A massive bureaucracy has been placed between the government and the people. The system of administration has been centralised to the point of lunacy. A failure to balance the accounts has inaugurated a period of roaring inflation, ruining the middle class in the process…[O]ne must realise…that ministers who control a well-meaning, liberal, socialist, mildly corrupt and democratically elected government are people with the loftiest ideals. They are not merely wise and confronted by opponents who are mistaken…[but are] confronted by opponents who are evil…
It is this conscious rectitude which drives them, sooner or later, into violence….[W]hen there is the possibility that they may be out-voted, the are driven to conclude that innocent people have been deliberately and wickedly deceived. For a strictly limited period the whole democratic process must be suspended….No one could suppose for a moment that [rulers] want power for its own sake. It is clear, however, that their more vocal opponents must be arrested. ..The arrests are made and the idealists have now placed themselves on a level with the seediest crooks who have ever opposed them. The moment has arrived for the coup d’état.
Which will come from the military—how could it not? Since they follow Luttwak here, and we reviewed his book earlier, and because most coups follow along fairly predictable lines, we’ll leave that here.
We cannot quit, though, without answering two pressing questions: What can we do to stop this?, and, if we cannot, When does the end come?
I say we cannot stop it. But Parkinson and Le Compte had some hope of arresting decline. Through, if you can believe, better eating, vitamins, and exercise. Well, the idea is not insane. And it is indeed what our side advocates as utterly necessary to save yourself and loved ones. But I have the idea that Le Compte, who was a physician who had great success with cures by eschewing drugs, let enthusiasm get the better of him.

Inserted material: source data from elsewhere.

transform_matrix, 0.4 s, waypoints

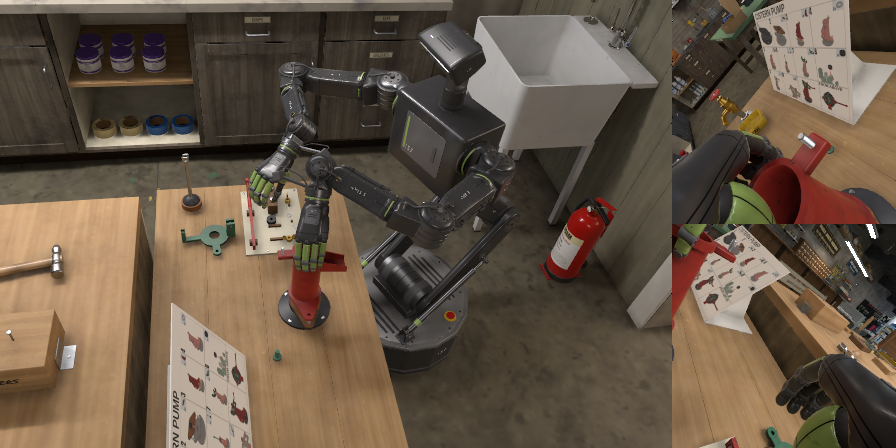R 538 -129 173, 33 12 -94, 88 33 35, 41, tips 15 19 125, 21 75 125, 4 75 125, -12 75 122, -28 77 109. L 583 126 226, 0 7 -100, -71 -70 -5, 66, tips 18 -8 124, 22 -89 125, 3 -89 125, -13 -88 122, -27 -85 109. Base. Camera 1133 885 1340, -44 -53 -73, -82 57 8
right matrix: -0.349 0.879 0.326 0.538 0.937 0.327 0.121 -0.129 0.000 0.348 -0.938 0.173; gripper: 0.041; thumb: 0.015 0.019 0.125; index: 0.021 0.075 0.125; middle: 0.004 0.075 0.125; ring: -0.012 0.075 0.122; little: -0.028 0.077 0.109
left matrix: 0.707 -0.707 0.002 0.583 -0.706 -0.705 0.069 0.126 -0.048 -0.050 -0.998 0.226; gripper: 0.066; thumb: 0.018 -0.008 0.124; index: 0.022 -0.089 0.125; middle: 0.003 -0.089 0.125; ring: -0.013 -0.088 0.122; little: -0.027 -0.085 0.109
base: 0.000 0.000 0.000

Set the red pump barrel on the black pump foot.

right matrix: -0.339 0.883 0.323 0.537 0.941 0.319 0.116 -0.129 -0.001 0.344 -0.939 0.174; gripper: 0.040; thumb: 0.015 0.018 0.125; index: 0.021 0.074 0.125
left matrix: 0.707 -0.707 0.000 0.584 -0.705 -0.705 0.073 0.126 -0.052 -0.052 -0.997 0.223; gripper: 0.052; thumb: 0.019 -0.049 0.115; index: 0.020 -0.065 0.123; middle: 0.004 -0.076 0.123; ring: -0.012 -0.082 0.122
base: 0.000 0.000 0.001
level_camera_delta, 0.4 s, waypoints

There is even in a brief Appendix in the book, with illustrations, which show how to do simple movement exercises.
Even though we can agree with Le Compte that his way of practicing medicine is ideal, we never see how a decadent population could drag itself away from screens and scarfing pre-prepared slop to overcome themselves, let alone a corrupt ruling class.
So the end will come, I think. But when?
Here’s it’s anyone’s guess. I made this one before: they elevate Gruesome Newsom and he turns tyrant, causing the over-centralization. He has, one must acknowledge, been performing beautifully lately. And there is no chance Biden is allowed any length of office next election. They may let him win and then disappear him right after, but I don’t give this much weight.

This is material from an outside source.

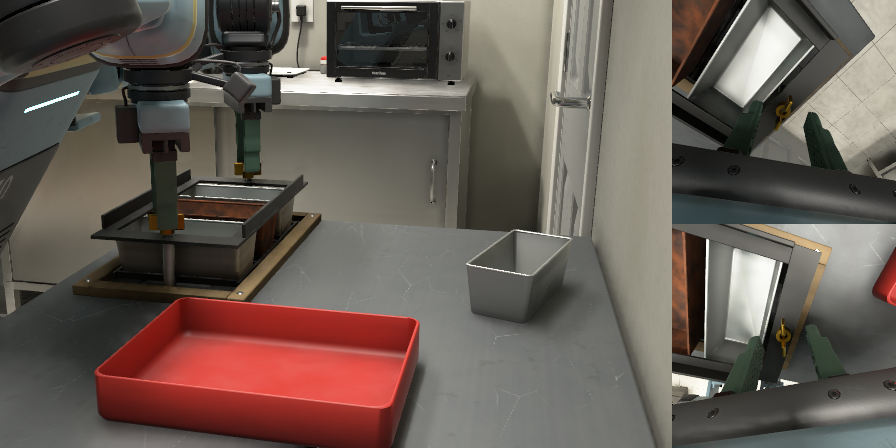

Gruesome Newsom may only be the false prophet who heralds the arrival of something far worse. He will not lead a coup, for instance, but he, or someone, will suspend elections or announce unfavorable ones are null and void. The military will almost be ill used by the Regime. And may even be employed, selectively, against election “deniers”. That’s when the real coup happens.

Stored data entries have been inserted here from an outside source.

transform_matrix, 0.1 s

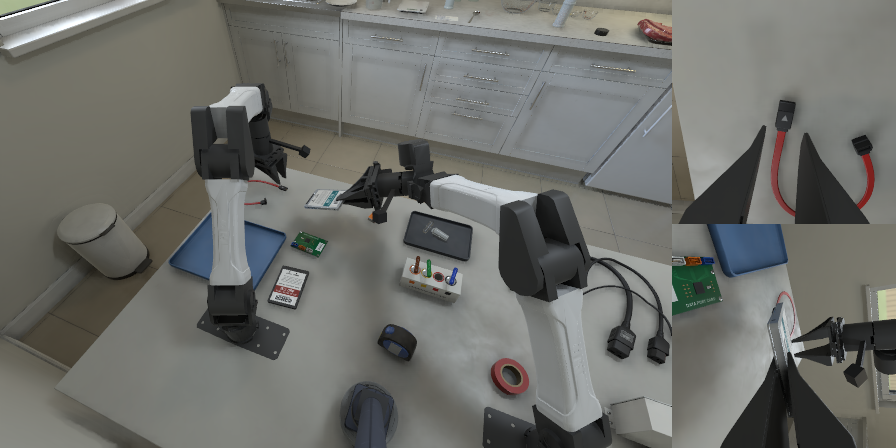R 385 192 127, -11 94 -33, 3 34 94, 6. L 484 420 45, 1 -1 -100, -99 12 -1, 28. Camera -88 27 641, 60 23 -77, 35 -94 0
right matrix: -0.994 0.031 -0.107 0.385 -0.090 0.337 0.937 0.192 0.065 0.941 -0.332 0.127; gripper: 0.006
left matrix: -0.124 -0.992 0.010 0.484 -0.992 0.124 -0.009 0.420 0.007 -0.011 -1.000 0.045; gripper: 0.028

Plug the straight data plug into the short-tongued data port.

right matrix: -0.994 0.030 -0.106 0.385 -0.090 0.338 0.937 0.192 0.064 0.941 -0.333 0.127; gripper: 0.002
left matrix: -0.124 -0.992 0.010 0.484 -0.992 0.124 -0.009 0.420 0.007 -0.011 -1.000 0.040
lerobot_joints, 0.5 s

The end may not be as close as it appears. Decadence, after all, is rarely a linear, straight drop. Instead, it’s like a ski hill with moguls. Lots of little upward swings embedded in a slippery slope. The small rises give false hope that things will get better eventually. They will not.
Still, if Parkinson and Le Compte are right, it would seem we need a bit more stewing before we’re done. We have not yet reached full centralization, for instance, but there is nothing stopping it, either. Plus, the American empire is big, which makes predicting how it will fall hideously difficult.
I welcome all your ideas.
Parkinson wrote another book on the subject, The Evolution of Political Thought, in which he fleshes out the shape of the tyrannies take given their starting points. More or less a disquisition on Aristotle’s theory of how democracies birth tyrants so easily. I reviewed it here.